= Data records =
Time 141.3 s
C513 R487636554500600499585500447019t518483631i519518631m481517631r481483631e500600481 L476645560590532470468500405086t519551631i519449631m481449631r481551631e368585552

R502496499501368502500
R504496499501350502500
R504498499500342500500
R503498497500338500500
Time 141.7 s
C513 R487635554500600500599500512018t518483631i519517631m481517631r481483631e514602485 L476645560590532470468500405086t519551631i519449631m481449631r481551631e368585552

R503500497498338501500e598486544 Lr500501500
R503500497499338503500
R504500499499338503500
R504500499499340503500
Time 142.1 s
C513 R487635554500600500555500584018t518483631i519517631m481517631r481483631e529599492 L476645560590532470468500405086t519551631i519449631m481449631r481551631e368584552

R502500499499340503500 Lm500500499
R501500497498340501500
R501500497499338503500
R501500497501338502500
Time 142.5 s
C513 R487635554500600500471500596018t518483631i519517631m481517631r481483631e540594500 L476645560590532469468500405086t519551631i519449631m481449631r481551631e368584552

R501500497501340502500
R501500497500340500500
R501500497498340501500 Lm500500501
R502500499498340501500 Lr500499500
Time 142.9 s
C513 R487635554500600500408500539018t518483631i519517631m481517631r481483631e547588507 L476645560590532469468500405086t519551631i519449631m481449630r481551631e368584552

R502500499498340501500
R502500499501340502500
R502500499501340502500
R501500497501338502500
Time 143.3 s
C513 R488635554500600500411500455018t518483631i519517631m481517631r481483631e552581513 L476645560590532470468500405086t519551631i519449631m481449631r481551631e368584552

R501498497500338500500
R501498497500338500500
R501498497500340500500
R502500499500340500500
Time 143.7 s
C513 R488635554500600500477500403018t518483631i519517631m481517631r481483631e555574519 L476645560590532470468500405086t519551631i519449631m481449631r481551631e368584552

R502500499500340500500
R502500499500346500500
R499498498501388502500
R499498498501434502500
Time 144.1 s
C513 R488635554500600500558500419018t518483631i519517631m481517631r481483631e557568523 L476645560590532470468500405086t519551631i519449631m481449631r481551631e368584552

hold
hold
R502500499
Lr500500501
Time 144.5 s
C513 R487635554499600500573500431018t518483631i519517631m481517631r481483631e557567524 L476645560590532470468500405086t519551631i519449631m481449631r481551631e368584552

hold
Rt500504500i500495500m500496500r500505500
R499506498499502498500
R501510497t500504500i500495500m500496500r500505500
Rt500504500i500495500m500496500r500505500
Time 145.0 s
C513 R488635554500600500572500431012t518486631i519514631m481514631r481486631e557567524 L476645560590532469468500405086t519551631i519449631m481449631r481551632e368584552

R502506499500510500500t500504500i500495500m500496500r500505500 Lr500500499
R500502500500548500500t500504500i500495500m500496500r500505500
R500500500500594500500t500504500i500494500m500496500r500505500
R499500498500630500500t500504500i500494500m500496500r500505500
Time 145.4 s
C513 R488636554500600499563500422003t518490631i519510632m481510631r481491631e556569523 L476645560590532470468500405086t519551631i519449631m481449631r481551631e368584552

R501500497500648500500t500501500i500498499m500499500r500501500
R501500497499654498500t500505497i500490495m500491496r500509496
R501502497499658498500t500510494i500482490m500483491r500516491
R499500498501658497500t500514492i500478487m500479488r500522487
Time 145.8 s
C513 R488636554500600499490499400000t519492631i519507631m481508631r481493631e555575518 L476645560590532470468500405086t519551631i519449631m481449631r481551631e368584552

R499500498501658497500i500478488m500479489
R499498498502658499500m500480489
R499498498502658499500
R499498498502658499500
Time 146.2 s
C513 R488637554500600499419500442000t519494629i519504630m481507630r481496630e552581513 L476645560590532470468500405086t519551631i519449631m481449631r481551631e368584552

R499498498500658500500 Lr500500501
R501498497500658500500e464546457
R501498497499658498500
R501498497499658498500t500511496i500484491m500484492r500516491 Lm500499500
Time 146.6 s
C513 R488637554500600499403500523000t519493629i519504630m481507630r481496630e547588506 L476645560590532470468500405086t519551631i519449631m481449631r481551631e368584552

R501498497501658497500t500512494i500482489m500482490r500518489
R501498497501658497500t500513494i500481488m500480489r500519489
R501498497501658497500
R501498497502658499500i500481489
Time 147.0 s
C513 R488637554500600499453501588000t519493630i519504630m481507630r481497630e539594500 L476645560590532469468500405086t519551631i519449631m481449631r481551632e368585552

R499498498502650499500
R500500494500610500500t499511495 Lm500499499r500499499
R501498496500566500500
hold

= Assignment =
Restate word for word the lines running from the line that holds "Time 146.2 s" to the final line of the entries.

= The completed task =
Time 146.2 s
C513 R488637554500600499419500442000t519494629i519504630m481507630r481496630e552581513 L476645560590532470468500405086t519551631i519449631m481449631r481551631e368584552

R499498498500658500500 Lr500500501
R501498497500658500500e464546457
R501498497499658498500
R501498497499658498500t500511496i500484491m500484492r500516491 Lm500499500
Time 146.6 s
C513 R488637554500600499403500523000t519493629i519504630m481507630r481496630e547588506 L476645560590532470468500405086t519551631i519449631m481449631r481551631e368584552

R501498497501658497500t500512494i500482489m500482490r500518489
R501498497501658497500t500513494i500481488m500480489r500519489
R501498497501658497500
R501498497502658499500i500481489
Time 147.0 s
C513 R488637554500600499453501588000t519493630i519504630m481507630r481497630e539594500 L476645560590532469468500405086t519551631i519449631m481449631r481551632e368585552

R499498498502650499500
R500500494500610500500t499511495 Lm500499499r500499499
R501498496500566500500
hold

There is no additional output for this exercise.